Das Land zwischen den Meeren
fürchtete sich vor der Cholera, und alle sorgten sich um ihre Familien und Freunde außerhalb der Hacienda. Vicente, der junge Stallbursche, wurde damit beauftragt, sich jeden Tag zu einer bestimmten Uhrzeit an der nordöstlichen Grenze des Besitzes einzufinden. Über einen Sicherheitsabstand von einer Baumlänge erfuhr er von seinem Bruder außerhalb des Geländes die wichtigsten Neuigkeiten. Von ersten Todesfällen war die Rede, auch davon, dass die Epidemie von Soldaten eines amerikanischen Freibeuters namens William Walker eingeschleppt worden war, der sich zum Präsidenten Nicaraguas ausgerufen hatte und die Herrschaft über ganz Zentralamerika anstrebte, mittlerweile aber mit seinem Heer geschlagen worden war und die Flucht in seine Heimat angetreten hatte. Doch die Cholera war ohne die Soldaten weitergewandert, hatte mittlerweile die Städte San José, Heredia und Alajuela befallen.
Dorothea fühlte sich wie gelähmt, lebte wie unter einer Dunstglocke. In ihre Gebete schloss sie auch die Siedlerfamilien nahe Alajuela ein, Johanna Miller und ganz besonders Elisabeth, die mittlerweile eine Tochter zur Welt gebracht hatte. Doch nunmehr hatte sie seit drei Wochen nichts mehr von der Freundin gehört, die ihrerseits nichts von Dorotheas Situation wissen konnte, weil auf der Hacienda Post weder ein- noch ausging. Voller Sorge beobachtete sie ihren Mann, der zunehmend unruhig und angespannt wirkte – offenbar wartete er auf eine Nachricht, wie es dem Erpresser erging. Einerseits hoffte sie inständig, Antonio möge keine Gefahr mehr drohen, anderseits wusste sie, dass dies nur möglich war, wenn der Betreffende starb. Tage der Ungewissheit und der Angst vergingen. Glücklicherweise war bisher niemand auf der Hacienda erkrankt.
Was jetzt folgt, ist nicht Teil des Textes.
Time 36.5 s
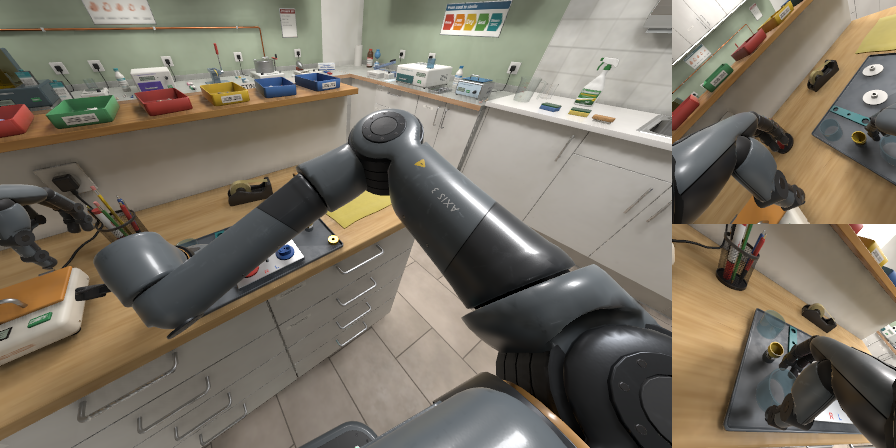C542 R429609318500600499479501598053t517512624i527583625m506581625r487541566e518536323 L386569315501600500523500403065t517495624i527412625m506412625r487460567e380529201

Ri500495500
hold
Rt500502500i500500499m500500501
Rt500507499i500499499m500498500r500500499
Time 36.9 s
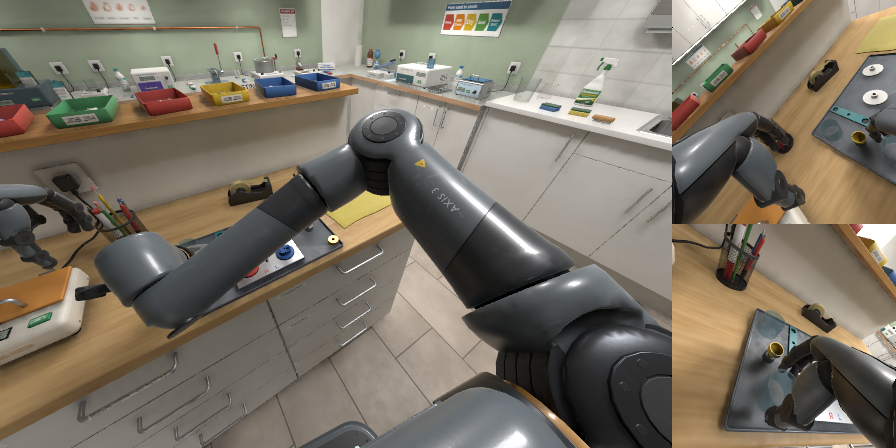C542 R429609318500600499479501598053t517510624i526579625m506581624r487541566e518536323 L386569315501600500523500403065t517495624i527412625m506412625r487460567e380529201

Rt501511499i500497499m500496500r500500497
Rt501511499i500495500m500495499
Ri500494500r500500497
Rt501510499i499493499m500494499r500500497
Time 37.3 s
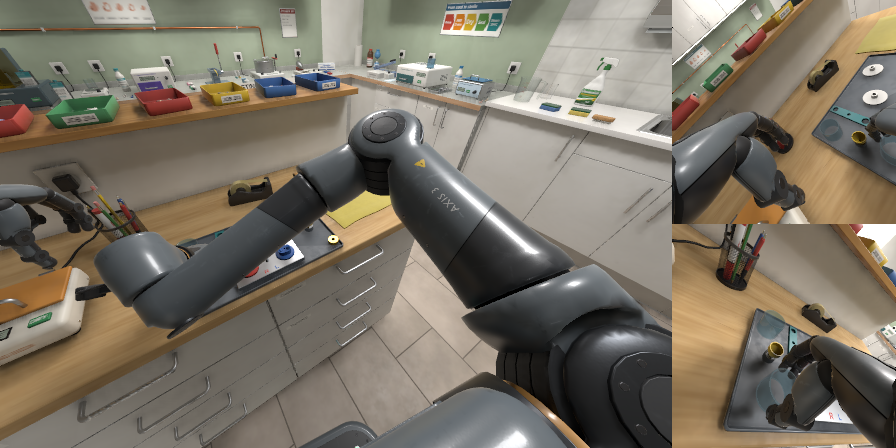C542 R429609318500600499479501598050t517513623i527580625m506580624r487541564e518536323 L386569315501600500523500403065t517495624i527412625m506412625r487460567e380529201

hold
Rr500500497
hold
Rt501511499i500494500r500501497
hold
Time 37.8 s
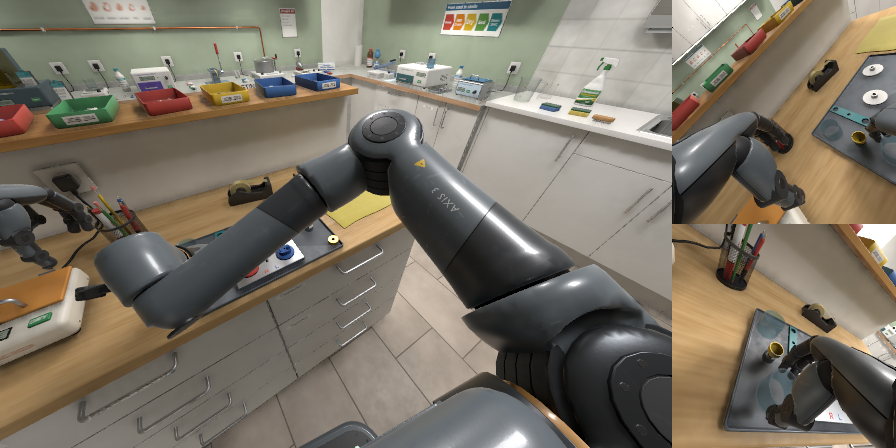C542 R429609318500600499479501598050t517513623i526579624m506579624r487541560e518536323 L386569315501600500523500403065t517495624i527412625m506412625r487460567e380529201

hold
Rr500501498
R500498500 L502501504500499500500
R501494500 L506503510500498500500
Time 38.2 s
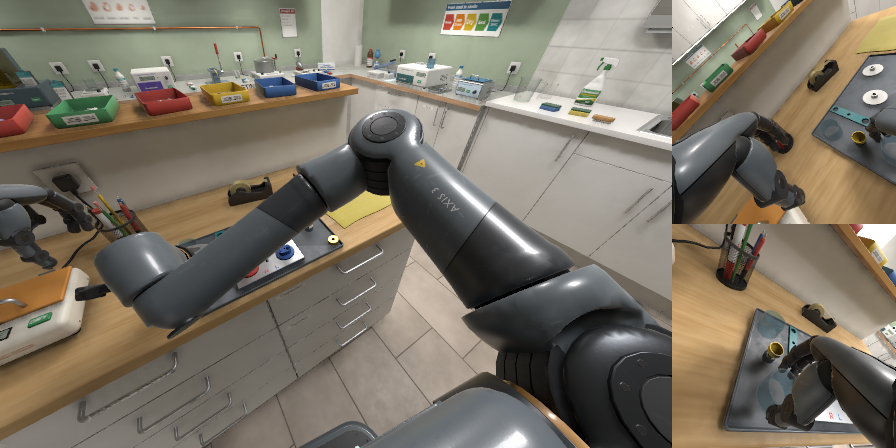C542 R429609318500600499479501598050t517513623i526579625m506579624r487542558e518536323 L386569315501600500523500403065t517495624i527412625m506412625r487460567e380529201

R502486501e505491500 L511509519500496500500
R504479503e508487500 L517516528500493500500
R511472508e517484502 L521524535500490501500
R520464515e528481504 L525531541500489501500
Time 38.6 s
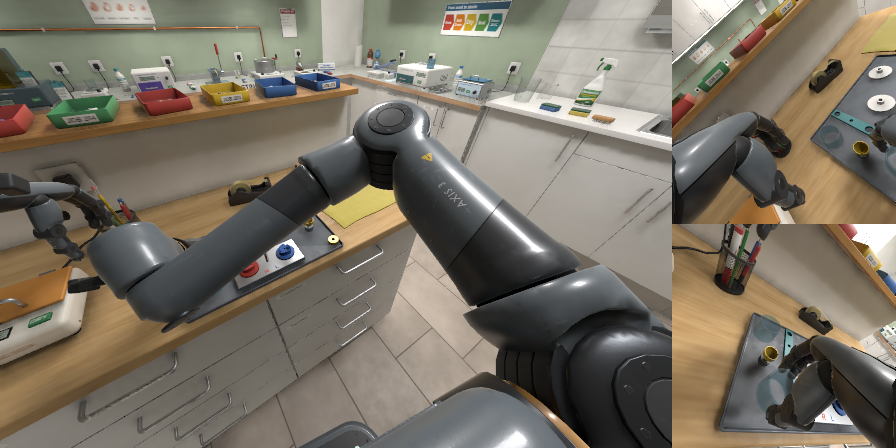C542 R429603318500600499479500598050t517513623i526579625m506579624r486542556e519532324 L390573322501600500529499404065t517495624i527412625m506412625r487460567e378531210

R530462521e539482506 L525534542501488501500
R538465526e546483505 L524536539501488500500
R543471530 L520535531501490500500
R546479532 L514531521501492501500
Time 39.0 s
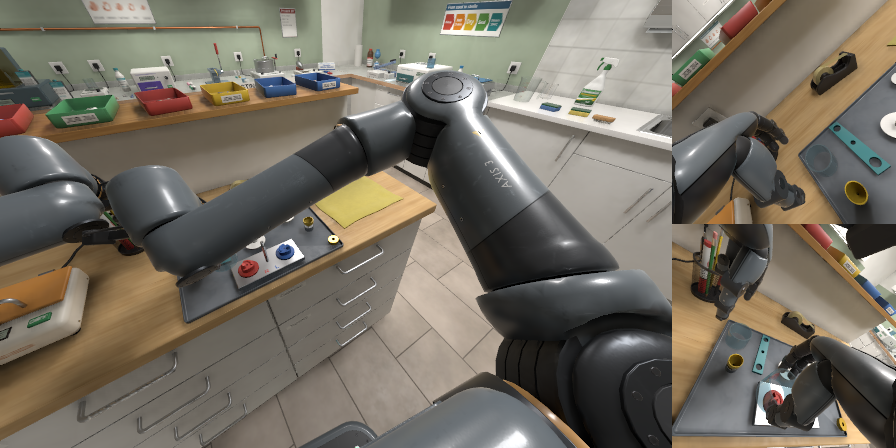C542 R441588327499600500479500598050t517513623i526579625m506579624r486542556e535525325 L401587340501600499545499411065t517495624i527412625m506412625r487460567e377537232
Doch keiner wusste, wann die Gefahr vorüber wäre.
Eines Nachmittags kam Antonio zu Dorothea auf die Veranda, umarmte sie wortlos und stürmisch und küsste sie zuerst auf die Wange, dann auf den Mund.
»Antonio, was ist geschehen? Du bist doch sonst nicht so … so …«
»Alles wird gut, mein Liebes. Alles wird gut. Er … er ist gestorben. Es gab seit Tagen keine neuen Erkrankungen mehr. Offenbar ist die Seuche auf dem Rückzug. Wir sind gerettet.«
Nachdenklich und mit widerstreitenden Gefühlen ging Dorothea an diesem Abend zu Bett. Sie war schon am Einschlafen, da hörte sie ein Klopfen an der Zimmertür. Sie öffnete und erschrak beinahe, so ungestüm nahm Antonio sie in die Arme und küsste sie. Küsste sie immer wieder. Zuerst war sie überrascht und schließlich überwältigt von den Momenten seltener und umso kostbarerer Zärtlichkeit. Diese leidenschaftliche Begegnung nach überstandener Gefahr war der Anfang eines neuen, glücklichen Zusammenlebens. Dessen war sie sich sicher.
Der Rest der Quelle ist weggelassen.